Docini exhala un souffle, son cœur tambourinant dans sa cage thoracique. Bien vite elle avisa son retard et s’adapta à la cadence du peloton. Sur sa lancée, elle jeta un ultime coup d’œil derrière, là où Taori s’était pelotonnée, comme vidée de sa substance, laissée pour compte dès son utilité achevée.

Pourvu que ma sœur lui épargne de futurs tourments… Malheureusement, je ne dois plus me soucier d’elle maintenant. La bataille se situe devant moi. Et elle ne laissera personne indemne.

Désolée, Taori, pour le traitement que tu as subi.

— Mages ! réclama Jounabie. Réagissez ! Tuez-en un maximum avant qu’ils ne franchissent les murailles ! C’est vos vies qui sont en jeu, pensez-y !

Docini redressa le chef, et aperçut alors à qui la dirigeante s’adressait.
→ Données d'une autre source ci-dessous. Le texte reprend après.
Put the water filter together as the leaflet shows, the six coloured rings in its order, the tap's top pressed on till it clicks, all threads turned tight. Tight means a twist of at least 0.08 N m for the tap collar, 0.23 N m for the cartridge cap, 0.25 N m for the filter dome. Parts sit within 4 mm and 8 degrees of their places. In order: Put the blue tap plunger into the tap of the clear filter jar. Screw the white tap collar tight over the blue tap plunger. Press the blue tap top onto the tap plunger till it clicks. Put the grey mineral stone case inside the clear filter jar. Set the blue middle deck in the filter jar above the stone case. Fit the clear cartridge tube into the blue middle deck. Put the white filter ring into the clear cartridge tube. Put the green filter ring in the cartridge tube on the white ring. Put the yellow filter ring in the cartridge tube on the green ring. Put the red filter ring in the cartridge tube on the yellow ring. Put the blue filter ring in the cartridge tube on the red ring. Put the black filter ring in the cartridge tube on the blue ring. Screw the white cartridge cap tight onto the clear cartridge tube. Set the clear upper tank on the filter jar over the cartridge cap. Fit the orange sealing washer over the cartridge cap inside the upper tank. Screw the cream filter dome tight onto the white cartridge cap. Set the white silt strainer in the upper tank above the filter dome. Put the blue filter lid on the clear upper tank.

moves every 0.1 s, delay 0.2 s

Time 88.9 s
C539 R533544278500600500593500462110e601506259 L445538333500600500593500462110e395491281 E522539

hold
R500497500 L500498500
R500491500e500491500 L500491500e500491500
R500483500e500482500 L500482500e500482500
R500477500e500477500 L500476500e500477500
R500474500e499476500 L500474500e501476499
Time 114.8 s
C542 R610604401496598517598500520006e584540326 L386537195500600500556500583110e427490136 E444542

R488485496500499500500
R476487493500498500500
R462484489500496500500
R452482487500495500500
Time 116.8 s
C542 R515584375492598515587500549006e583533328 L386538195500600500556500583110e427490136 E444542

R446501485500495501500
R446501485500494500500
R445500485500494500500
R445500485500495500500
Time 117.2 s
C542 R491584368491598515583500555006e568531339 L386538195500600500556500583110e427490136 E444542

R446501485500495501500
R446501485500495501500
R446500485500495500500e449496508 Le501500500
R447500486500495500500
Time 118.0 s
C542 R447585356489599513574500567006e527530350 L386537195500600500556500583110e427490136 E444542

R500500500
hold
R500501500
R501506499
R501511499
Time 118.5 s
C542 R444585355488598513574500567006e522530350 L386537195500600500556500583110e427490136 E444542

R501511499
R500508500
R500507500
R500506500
Des mages occupaient les toits des bâtiments à proximité de la nouvelle entrée. Ils avaient planifié un minimum. Une armée qui se dirige vers l’une des plus grandes cités d’un empire passe rarement inaperçue. Ils se concernèrent dans le déploiement des bras : des particules lumineuses, emportées dans un mouvement hélicoïdal, montaient de pleine intensité.

Le ciel s’assombrit.

Des éclairs s’illuminèrent dans l’amoncellement de nuages d’incomparable grisaille.

Et quand le grondement du tonnerre parvint à leurs tympans, ils réalisèrent quelle puissance avait été rassemblée.

Des jets de foudre s’abattirent de part et d’autre des troupes. Si célères que toute esquive parût insensée. Si efficaces que la dizaine de cavaliers abattus pérît sur le coup. Maints impacts touchèrent le sol, d’où décollèrent des masses de sable, aveuglant quiconque se trouvait à proximité. La discorde est semée. La mélodie de la fatalité est entonnée à tue-tête.

— Brandissez vos armes ! enjoignit Godéra. Déviez leurs sorts !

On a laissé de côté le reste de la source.